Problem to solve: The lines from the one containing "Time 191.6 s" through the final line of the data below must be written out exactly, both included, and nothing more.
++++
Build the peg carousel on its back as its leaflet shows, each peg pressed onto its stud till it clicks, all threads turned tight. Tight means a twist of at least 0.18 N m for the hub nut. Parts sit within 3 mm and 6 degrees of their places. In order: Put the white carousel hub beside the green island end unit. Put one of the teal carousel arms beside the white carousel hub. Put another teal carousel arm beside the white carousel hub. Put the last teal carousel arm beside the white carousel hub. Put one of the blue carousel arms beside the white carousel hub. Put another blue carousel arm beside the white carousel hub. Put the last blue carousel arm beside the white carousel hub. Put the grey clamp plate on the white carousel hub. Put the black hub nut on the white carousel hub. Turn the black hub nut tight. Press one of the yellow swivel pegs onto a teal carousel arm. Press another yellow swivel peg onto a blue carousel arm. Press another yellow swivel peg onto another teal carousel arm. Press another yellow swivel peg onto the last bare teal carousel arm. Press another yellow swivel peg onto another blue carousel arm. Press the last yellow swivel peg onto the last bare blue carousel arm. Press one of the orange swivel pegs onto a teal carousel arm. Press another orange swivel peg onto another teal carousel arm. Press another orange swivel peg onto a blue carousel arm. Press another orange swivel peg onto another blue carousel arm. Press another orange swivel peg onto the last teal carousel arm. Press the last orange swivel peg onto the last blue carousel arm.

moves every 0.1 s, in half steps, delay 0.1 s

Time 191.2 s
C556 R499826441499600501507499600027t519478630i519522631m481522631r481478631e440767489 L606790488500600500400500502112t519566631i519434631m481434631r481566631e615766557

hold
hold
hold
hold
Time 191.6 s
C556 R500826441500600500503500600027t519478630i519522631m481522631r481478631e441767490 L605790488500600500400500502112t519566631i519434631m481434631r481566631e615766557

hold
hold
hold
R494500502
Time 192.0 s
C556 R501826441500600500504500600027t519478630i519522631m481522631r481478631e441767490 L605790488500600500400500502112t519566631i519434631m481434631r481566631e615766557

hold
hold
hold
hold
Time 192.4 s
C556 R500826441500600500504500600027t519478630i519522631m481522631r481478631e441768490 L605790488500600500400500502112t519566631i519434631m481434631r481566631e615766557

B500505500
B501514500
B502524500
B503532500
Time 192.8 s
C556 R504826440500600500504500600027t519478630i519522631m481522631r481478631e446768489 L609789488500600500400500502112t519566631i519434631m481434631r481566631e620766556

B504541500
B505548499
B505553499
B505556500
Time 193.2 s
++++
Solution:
Time 191.6 s
C556 R500826441500600500503500600027t519478630i519522631m481522631r481478631e441767490 L605790488500600500400500502112t519566631i519434631m481434631r481566631e615766557

hold
hold
hold
R494500502
Time 192.0 s
C556 R501826441500600500504500600027t519478630i519522631m481522631r481478631e441767490 L605790488500600500400500502112t519566631i519434631m481434631r481566631e615766557

hold
hold
hold
hold
Time 192.4 s
C556 R500826441500600500504500600027t519478630i519522631m481522631r481478631e441768490 L605790488500600500400500502112t519566631i519434631m481434631r481566631e615766557

B500505500
B501514500
B502524500
B503532500
Time 192.8 s
C556 R504826440500600500504500600027t519478630i519522631m481522631r481478631e446768489 L609789488500600500400500502112t519566631i519434631m481434631r481566631e620766556

B504541500
B505548499
B505553499
B505556500
Time 193.2 s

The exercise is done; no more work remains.